Sunlight and labor have the same reach. Light becomes limiting after penetrating a fruit tree canopy to a depth of about three feet. With narrow canopies, we have addressed both problems of light distribution and platform labor reach simultaneously.
Tree height creates a simple labor access problem with an engineering solution.
Our proximity to the world’s most important fruit market (the U.S. east coast) is a growing competitive advantage for our industry, not only in transportation costs, but also due to growing consumer preference for locally-grown produce. The future for our fruit industry seems bright, except for the growing cost and scarcity of farm labor. The aim of a Penn State NRCS Conservation Innovation Grant (CIG) project (now in its fourth year) is to develop growing systems and technologies that will allow greater mechanization and labor efficiency in the short term, and fully automated systems in the future.

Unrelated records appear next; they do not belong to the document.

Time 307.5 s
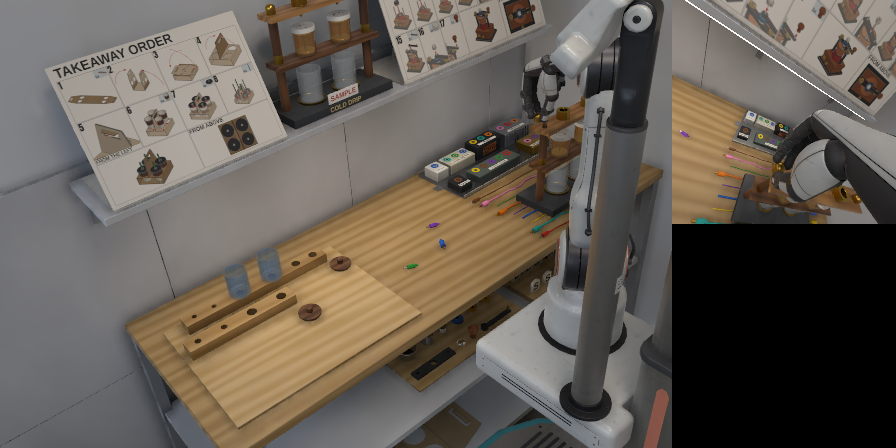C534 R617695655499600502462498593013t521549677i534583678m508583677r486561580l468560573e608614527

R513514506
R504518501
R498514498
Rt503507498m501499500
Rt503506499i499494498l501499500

In twelve 1-acre CIG pilot plantings we are evaluating the effect of two high density apple growing systems on productivity, fruit quality, and labor efficiency. These training systems utilize the same support system, and trees are planted at the same spacing (691 trees per acre). The trees are being trained to form either a continuous tree wall, or as cone-shaped canopies with discrete gaps in the tree tops. Two popular varieties, one with high vigor (Cameo) and one with low vigor (Honeycrisp) are being used to determine if a difference in tree vigor level influences the performance of these systems based on fruit quality and labor efficiency. Labor efficiency between the two systems is being compared using both ladders and a mobile platform. The large number of CIG trials and the relatively large size of the plantings will also provide adequate space for evaluating additional labor saving technologies developed through two USDA Specialty Crop Initiative projects funded in 2008. By blending this research into the CIG demonstration project, we can increase the visibility of the results and speed industry adoption of new practices as they develop.